It’s also helping geologists better understand plate tectonics.
Unearthed in the largest mine in Botswana, the Okavango Blue Diamond is on display to the public for the first time. Courtesy of the Okavango Diamond Company
The industry term for naturally colored stones is “fancy,” which makes this rare, 20.46-carat Okavango Blue Diamond from Botswana a “fancy deep blue.” But even that might be an understatement for a gem that stands out from 99.98 percent of all other mined diamonds.
The unusually large diamond, which was revealed at a new exhibit at the American Museum of Natural History in New York City last week, is about the size of an almond in its shell. It was likely formed more than 415 miles underground, beneath a part of the inner Earth called the transition zone. The stone surfaced in May 2018 in Botswana’s Orapa mine, and was found by the Okavango Diamond Company.
But what’s most immediately striking about this gem is its hue: It gets its azure glow from boron that originated in seawater.
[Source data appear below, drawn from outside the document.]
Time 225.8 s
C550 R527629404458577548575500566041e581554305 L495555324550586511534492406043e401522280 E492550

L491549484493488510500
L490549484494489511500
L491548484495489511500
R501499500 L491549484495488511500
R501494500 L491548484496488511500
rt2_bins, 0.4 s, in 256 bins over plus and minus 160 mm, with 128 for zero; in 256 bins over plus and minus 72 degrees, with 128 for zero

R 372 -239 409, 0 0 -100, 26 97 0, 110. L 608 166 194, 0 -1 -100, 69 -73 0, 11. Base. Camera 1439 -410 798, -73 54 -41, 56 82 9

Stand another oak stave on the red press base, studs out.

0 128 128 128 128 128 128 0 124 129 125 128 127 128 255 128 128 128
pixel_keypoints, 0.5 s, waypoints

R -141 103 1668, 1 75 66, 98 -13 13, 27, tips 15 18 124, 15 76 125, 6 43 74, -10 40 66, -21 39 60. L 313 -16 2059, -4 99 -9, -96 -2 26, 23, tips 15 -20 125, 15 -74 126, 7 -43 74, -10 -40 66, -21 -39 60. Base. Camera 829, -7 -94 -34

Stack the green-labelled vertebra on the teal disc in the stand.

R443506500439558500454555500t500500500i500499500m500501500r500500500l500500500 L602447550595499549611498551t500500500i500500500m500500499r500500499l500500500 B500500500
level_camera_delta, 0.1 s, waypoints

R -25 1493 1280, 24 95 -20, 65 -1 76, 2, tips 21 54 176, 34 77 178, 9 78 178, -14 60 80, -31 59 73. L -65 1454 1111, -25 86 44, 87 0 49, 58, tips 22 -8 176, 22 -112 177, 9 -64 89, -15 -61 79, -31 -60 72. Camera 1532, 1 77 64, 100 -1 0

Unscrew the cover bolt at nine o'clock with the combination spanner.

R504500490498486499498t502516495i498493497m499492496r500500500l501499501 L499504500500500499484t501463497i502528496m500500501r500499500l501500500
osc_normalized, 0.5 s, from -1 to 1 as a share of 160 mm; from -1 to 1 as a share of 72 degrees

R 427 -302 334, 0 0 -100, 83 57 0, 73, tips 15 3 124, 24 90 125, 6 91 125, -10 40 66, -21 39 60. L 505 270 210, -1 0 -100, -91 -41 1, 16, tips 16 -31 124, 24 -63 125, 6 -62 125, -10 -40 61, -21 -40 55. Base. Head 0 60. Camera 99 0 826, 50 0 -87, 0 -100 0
Usually, diamonds contain a higher amount of nitrogen than boron, because nitrogen is more abundant in the environment and boron doesn’t typically exist deep in the Earth where the minerals form. But the Okavango Blue flips the script by containing a higher proportion of boron to nitrogen.
So how did element no. 5 get fused into this diamond? The ocean contains boron, which gets recycled into the bedrock and Earth’s mantle through a process called subduction. When a tectonic plate in the ocean naturally collides with a continental one and slides underneath it, boron gets driven deeper down into the transition zone. The traces get buried over time, and can eventually end up in a diamond.
“This is another piece of evidence to support our interpretation of how the planet works,” says George Harlow, a geologist and curator for the American Museum of Natural History’s Halls of Gems and Minerals.
The gem is currently on loan to the American Museum of Natural History from the government of Botswana. Photo: D. Finnin/©AMNH
Scientists have only learned about subduction in the past 50 years, Harlow says, so this theoretical idea behind the Okavango Blue’s formation further builds on our early understanding of a major planetary process. Still, the exact reason for the diamond’s chemical composition eludes mineralogists. “We don’t really understand why the nitrogen is so low,” says Harlow. Diamonds with higher amounts of nitrogen take on a yellowish color, so the near-flawless Okavango is a whopper of a find.
Until the industry comes up with a more apt term for such a stellar gem, “fancy” will have to do for the Okavango Blue.